调度器的现象就是无法工作了,没有反应,但是resourcemanager其他的功能没有收到影响。
推断应该是调度器内部出现死锁了
现在我们还无法重现这个问题,就更加不好解决了。。。
哪位同学也遇到过同样的问题,求解答。
我们自己再尝试着重现这个问题,希望早日解决…………
经过近10个小时不断的提交任务,终于又重现了这个异常,果然,fairscheduler的内部出现了block。我们提了一个issue:
https://issues.apache.org/jira/browse/YARN-1458
经过与cloudera工程师 Sandy 还有我们组的大麦同学合作,终于把问题解决了,我们也提了patch。
原因:
如果一个队列中所有的作业请求资源为0,或者作业还没有提交资源请求,这个时候在:
org.apache.hadoop.yarn.server.resourcemanager.scheduler.fair.policies.ComputeFairShares.computeShares(ComputeFairShares.java:102)会出现死循环。代码:
while (resourceUsedWithWeightToResourceRatio(rMax, schedulables, type) < totalResource) { rMax *= 2.0; }
resourceUsedWithWeightToResourceRatio(rMax, schedulables, type)返回为0,那么这个 rMax *=2.0 就不会起作用。
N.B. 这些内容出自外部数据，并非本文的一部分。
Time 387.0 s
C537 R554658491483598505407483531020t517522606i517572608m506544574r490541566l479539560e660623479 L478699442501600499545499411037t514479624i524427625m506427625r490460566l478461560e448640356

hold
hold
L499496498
程序进入死循环。
解决:
1、将yarn-site.xml 的配置项:
<property> <name>yarn.scheduler.fair.sizebasedweight</name> <value>false</value> </property>置成false, 就会避免这个问题
2、当下面的方法返回0,直接跳出循环,调度器会将该队列的weight看成0。 具体问题描述请看 issue的讨论部分
resourceUsedWithWeightToResourceRatio(rMax, schedulables, type)